The AB Calculus exam covers the concepts of limits and continuity, derivatives and their applications, integration (including u-substitution but not parts or partial fractions) and its applications, slope fields, and simple differential equations. The BC exam covers everything you might see in the AB exam plus Taylor series, convergence tests for series, parametric and polar functions, integration by parts, integration by partial fraction decomposition, improper integrals, and differential equations for logistic growth.

__Expert Tips: How to Succeed on the AP Calculus Exams__

__Expert Tips: How to Succeed on the AP Calculus Exams__

Since you only need to get about 60% of available points to score a 5 on either AP Calculus exam, and since you have ample time on all sections, you can strategize the exam differently than you would almost any classroom test. Due to the generous scale, students with limited study time can focus their attention on either just the multiple-choice half or just the free-response half of the exam. If you start your preparation early enough, however, you don’t have to choose and can organize a more flexible approach.

**Tip #1: Whenever possible, do a problem multiple ways.**

With at least two minutes per question (and 15 minutes per free-response question), timing should not be a major concern. Though it is a luxury many students can’t afford on some other tests, the opportunity to do problems two different ways – not the same way twice where you might just repeat the same mistake – will be there for many questions on the AP Calculus exam, and it will allow you to nearly guarantee that you’ve gotten a question correct.

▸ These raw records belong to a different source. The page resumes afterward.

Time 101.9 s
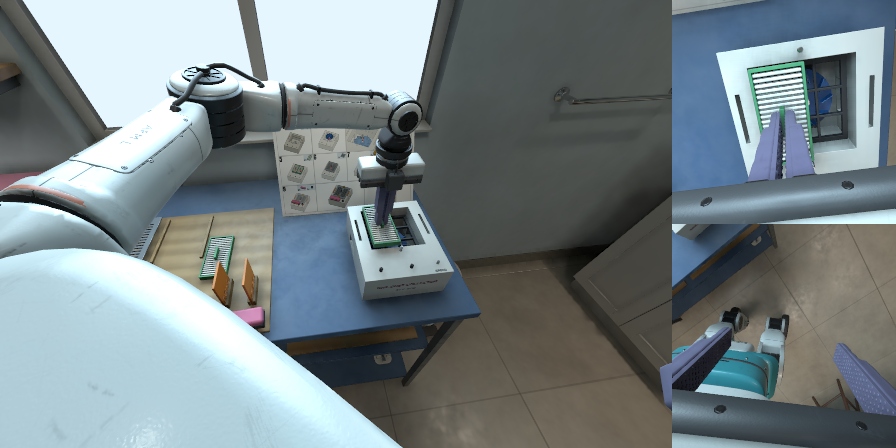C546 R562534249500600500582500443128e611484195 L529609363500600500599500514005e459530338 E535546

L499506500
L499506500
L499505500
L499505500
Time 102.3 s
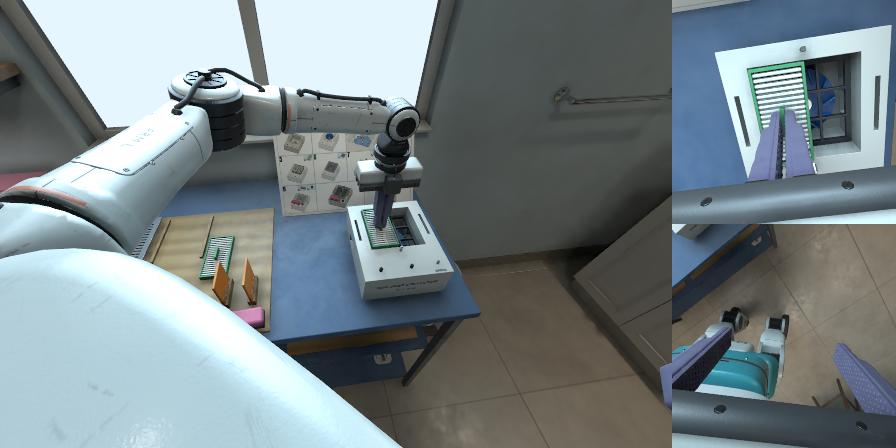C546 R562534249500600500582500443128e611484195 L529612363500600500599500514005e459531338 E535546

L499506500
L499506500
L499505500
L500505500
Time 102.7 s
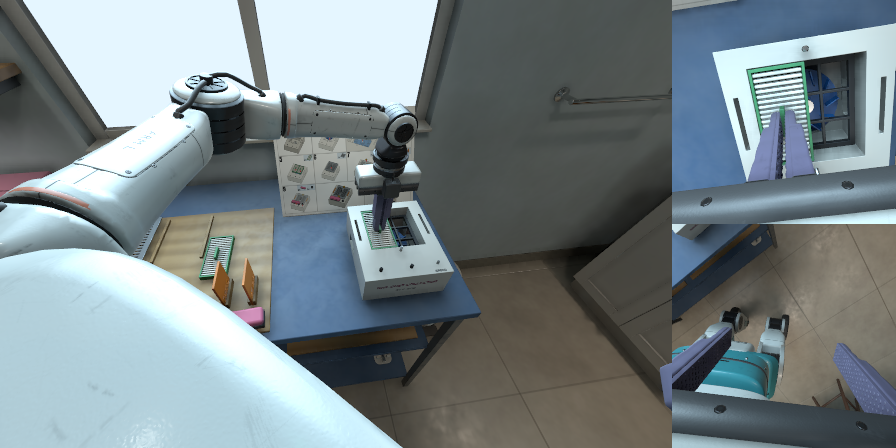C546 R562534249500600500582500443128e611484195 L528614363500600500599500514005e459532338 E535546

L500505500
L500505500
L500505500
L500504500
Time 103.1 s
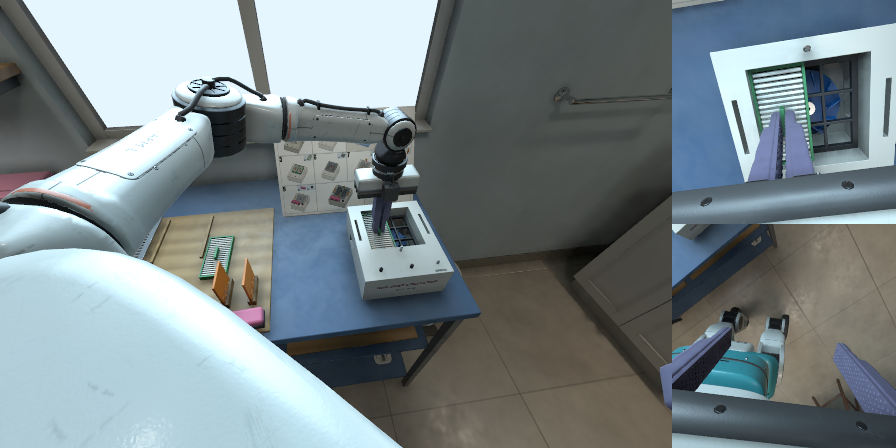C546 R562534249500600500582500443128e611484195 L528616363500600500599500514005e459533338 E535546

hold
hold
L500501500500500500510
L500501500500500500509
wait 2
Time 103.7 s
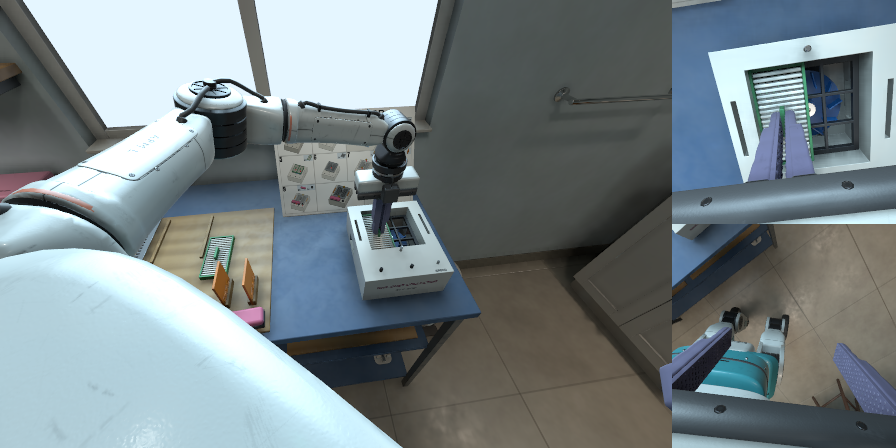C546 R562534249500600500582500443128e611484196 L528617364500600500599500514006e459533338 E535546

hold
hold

**Tip #2: Move around each section nimbly, skipping questions that stump you to put “fresh eyes” on them later.**

Often, when a student is struggling with a math question, whatever the student was missing on the first view will be caught when the student returns to the question, even if the second look is just a minute later. For that reason, make a point of allowing yourself to skip questions with the intention of returning to any that you’ve skipped when you reach the end of the page or the end of the section.

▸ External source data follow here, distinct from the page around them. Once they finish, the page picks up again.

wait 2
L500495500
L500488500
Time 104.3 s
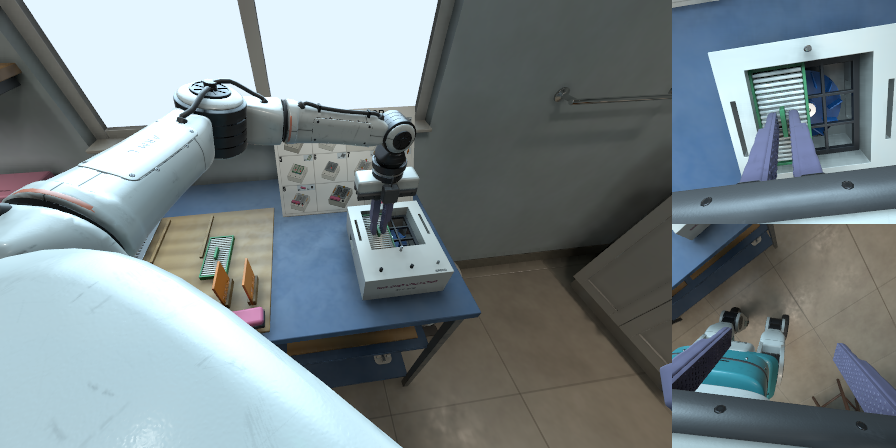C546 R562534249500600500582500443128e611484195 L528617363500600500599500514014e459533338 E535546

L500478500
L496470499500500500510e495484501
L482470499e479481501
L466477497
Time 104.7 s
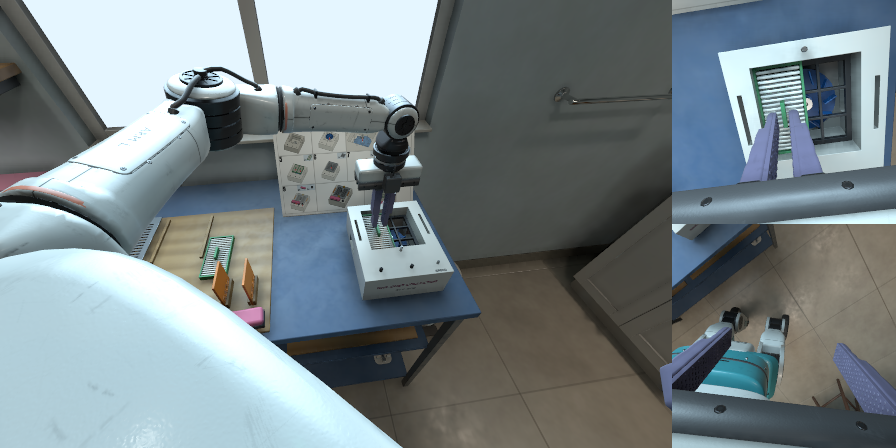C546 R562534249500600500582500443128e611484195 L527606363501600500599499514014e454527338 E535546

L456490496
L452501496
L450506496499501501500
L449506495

**Tip #3: Have a plan for the Multiple Choice section that recognizes the purpose of wrong answer choices. **

Test writers know all the common errors that students make, so they incorporate those missteps into the wrong answer choices on the exam. If you take the time to examine all the choices, even after you’ve arrived at your answer, you may notice that each of the wrong answer choices represent a path that is born out of a common error. You might even realize that you have fallen into one of those errors, and that will give you the chance to fix it.

**Tip #4: Have a plan for the Free Response section that maximizes point allocation.**

Though there aren’t that many actual full AP Calculus exams online, you can find free-response questions, and solutions with proper point allocations, from every exam given. This will give you a good sense of what is always tested in those sections. While you are preparing, study how the points are allocated. If rubrics are included, look for the kinds of things that always lead to point deduction, like leaving off units.

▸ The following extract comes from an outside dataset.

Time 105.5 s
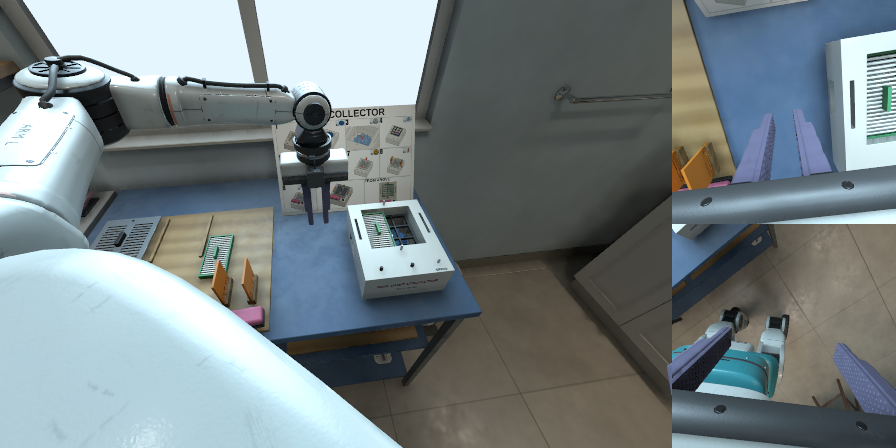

Write more when you know more. Your answer should be clear and correct, but elaborating and using full sentences to explain certain steps won’t harm you if you know your stuff.

**Tip #5: Value diagrams and graphs, whether they are provided or you have to draw them yourself.**

Geometry and function analysis are at the core of calculus, so make use of the visual any time you get the chance. Again, time should not be a major factor, so if a sketch of a graph or diagram will help you round out your understanding of a problem, don’t skimp on your picture.

**Tip #6: Use your calculator.**

On the AP Calculus exams, there are a total of 17 questions where you’ll be allowed your calculator, two of which are free responses worth nine points each. Usually more than half of the multiple-choice questions on calculator-allowed sections don’t really require a calculator to get to the answer, but you should look for opportunities to use the calculator anyway, especially on questions about functions that can be graphed.